The bit mapping for the bit b1 with 16QAM Gray coded mapping is shown below. We can see that when b0 toggles from 0 to 1, only the real part of the constellation is affected.

Gray coded 16QAM bit mapping for bit b1

Figure: Bit b1 for 16QAM Gray coded mapping

When the b1 is zero, the real part of the QAM constellation takes values -3 or +3. The conditional probability given b0 is zero is,

$P(y|b_0=0) = \frac{1}{\sqrt{2\pi \sigma^2}}e^{\frac{-(y_{re}+3)^2}{2\sigma^2}} + \frac{1}{\sqrt{2\pi \sigma^2}}e^{\frac{-(y_{re}-3)^2}{2\sigma^2}}$ .

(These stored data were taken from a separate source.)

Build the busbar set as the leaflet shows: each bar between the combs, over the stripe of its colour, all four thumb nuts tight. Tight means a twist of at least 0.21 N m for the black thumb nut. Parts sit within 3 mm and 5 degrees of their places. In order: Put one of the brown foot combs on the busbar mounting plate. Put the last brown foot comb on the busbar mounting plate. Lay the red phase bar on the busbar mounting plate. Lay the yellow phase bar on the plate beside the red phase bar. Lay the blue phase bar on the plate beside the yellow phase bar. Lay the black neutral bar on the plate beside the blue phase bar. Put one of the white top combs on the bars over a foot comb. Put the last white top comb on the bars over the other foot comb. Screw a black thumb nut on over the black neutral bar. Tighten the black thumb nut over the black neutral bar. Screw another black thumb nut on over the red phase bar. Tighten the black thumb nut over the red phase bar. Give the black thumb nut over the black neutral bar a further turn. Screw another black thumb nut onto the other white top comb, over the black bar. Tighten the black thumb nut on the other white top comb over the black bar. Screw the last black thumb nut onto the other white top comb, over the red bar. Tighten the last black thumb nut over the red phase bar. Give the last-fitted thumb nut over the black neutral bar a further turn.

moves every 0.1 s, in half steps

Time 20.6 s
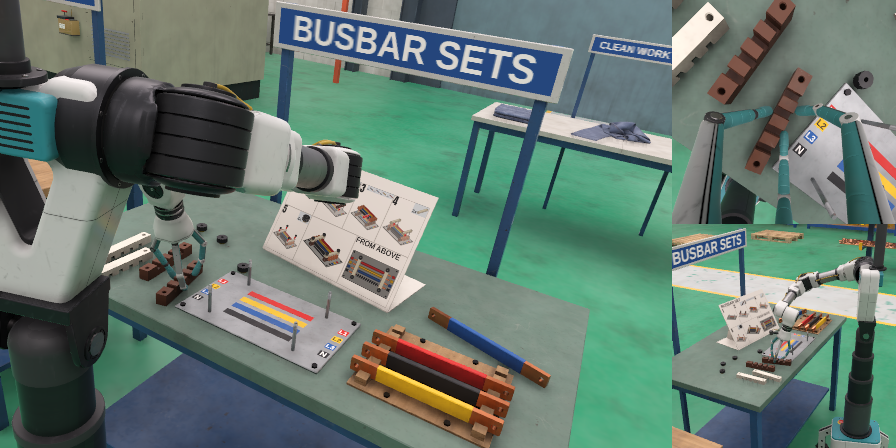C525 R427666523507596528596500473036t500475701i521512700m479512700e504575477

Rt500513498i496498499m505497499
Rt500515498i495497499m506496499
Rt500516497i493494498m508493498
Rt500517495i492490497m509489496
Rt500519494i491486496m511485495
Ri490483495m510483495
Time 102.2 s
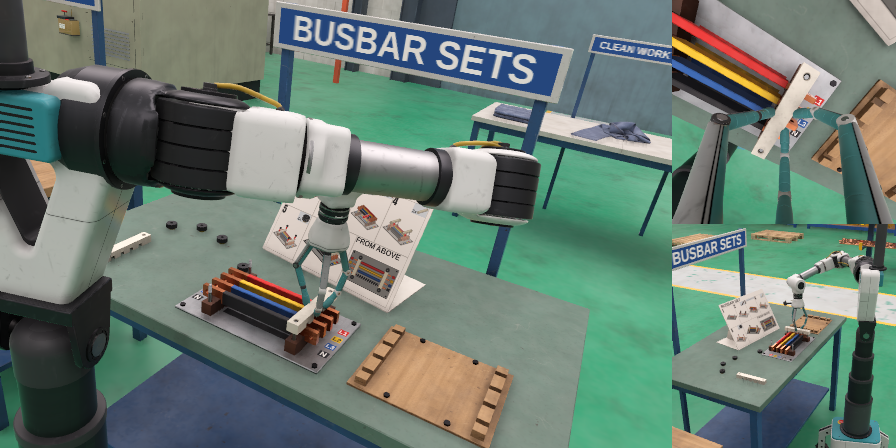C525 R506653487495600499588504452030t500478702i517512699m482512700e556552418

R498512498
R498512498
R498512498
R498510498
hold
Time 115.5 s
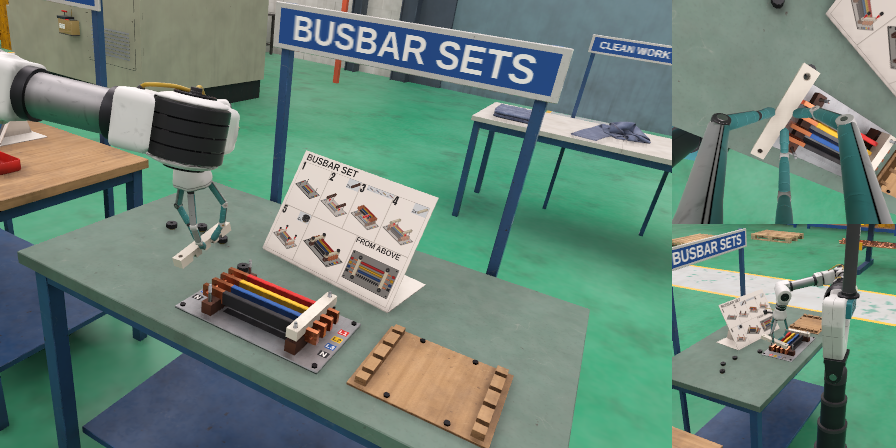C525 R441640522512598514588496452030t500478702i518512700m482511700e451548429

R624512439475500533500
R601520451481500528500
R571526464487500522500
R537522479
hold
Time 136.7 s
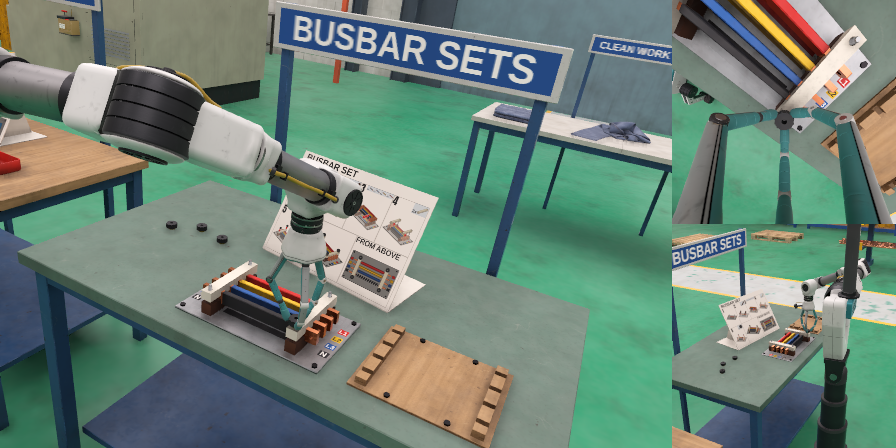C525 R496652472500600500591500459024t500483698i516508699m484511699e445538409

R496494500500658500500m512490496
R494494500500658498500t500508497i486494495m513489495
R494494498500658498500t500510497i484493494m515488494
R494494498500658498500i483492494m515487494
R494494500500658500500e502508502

When the bit0 is 1, the real part of the QAM constellation takes values -1 or +1. The conditional probability given b0 is zero is,

$P(y|b_1=1) = \frac{1}{\sqrt{2\pi \sigma^2}}e^{\frac{-(y_{re}+1)^2}{2\sigma^2}} + \frac{1}{\sqrt{2\pi \sigma^2}}e^{\frac{-(y_{re}-1)^2}{2\sigma^2}}$ .

We can define a likelihood ratio that if

$b1=1,\ if \frac{P(y|b_1=1)}{P(y|b_1=0)}\ge0$ .

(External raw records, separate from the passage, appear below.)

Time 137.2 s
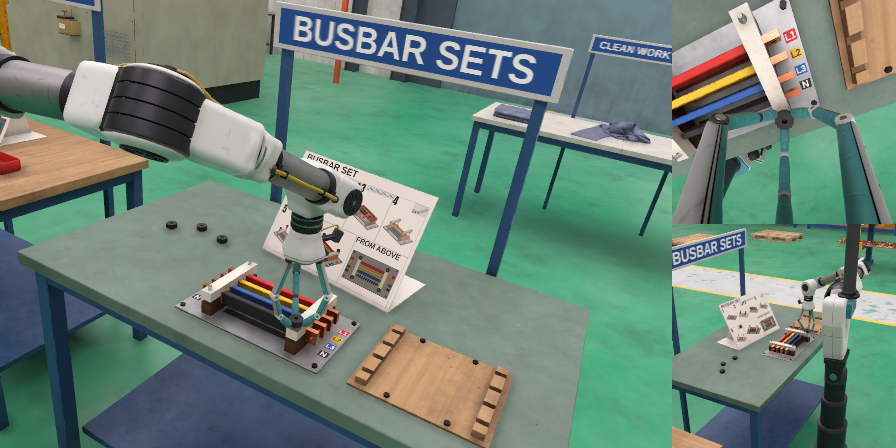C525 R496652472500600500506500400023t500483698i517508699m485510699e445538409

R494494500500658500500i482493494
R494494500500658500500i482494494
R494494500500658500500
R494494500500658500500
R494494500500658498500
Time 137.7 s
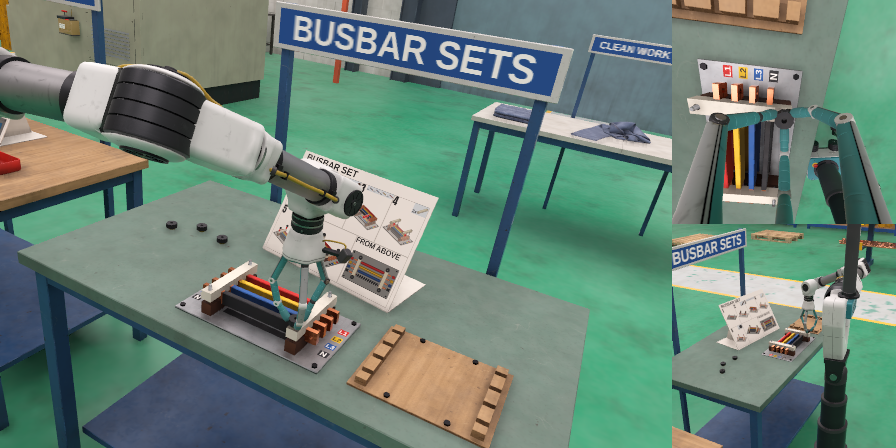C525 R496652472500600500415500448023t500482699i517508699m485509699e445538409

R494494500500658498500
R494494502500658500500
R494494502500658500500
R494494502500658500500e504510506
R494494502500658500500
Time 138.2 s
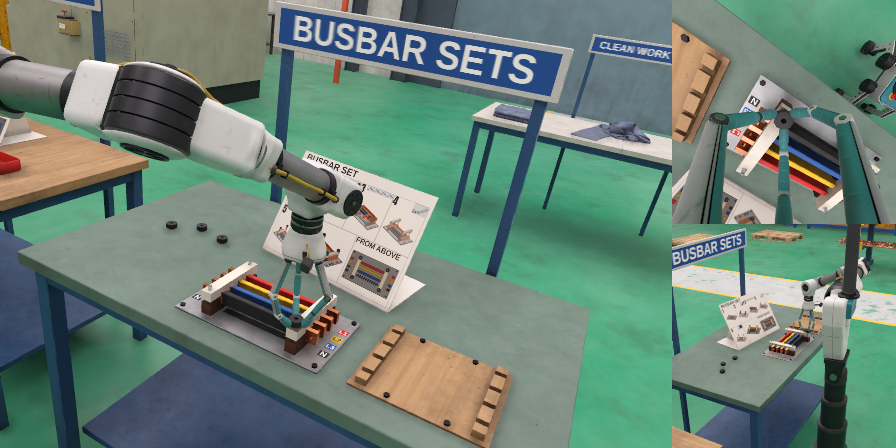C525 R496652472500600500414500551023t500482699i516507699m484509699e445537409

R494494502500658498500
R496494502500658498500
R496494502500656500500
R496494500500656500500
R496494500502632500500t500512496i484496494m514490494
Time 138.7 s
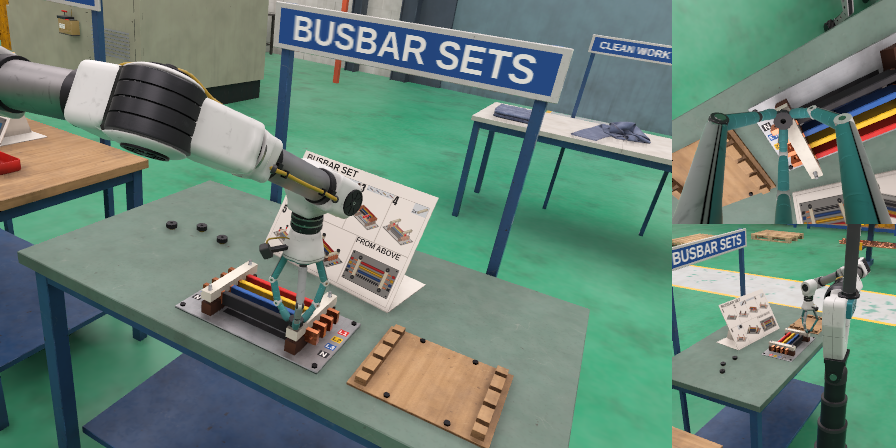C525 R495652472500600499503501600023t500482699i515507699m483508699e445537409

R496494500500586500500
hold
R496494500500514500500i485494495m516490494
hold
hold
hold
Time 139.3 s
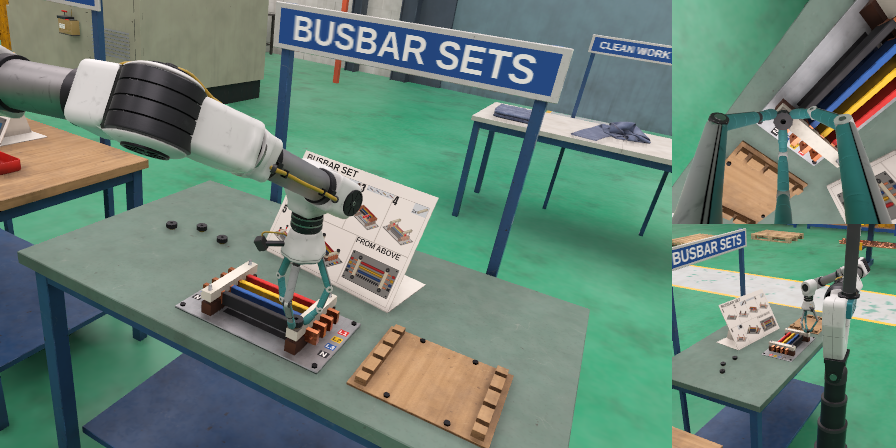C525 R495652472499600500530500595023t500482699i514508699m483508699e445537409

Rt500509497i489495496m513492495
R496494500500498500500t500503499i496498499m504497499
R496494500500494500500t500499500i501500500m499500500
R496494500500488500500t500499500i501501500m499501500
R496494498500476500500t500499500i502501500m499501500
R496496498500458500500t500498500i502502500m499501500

The likelihood ratio for b1 is,

$\frac{P(y|b_1=1)}{P(y|b_1=0)}=\frac{e^{\frac{-(y_{re}+1)^2}{2\sigma^2}} + e^{\frac{-(y_{re}-1)^2}{2\sigma^2}}}{e^{\frac{-(y_{re}+3)^2}{2\sigma^2}}+e^{\frac{-(y_{re}-3)^2}{2\sigma^2}}}$ .

Region #1 ( $y_{re} < -2$ ), Region#2 ( $-2\le y_{re} <0$ )

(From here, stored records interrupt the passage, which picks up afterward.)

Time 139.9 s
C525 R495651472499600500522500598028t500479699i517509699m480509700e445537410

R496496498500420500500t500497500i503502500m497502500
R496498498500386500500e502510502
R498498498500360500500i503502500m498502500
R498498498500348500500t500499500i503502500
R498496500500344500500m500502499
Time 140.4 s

When $y_{re} < -2$ or $-2\le y_{re} <0$ , then we can assume that relative contribution by constellation +1 in the numerator and +3 in the denominator is less and can be ignored. So the likelihood ratio reduces to,

$\frac{P(y|b_1=1)}{P(y|b_1=0)}\approx\frac{ e^{\frac{-(y_{re}+1)^2}{2\sigma^2}}}{e^{\frac{-(y_{re}+3)^2}{2\sigma^2}}}$ .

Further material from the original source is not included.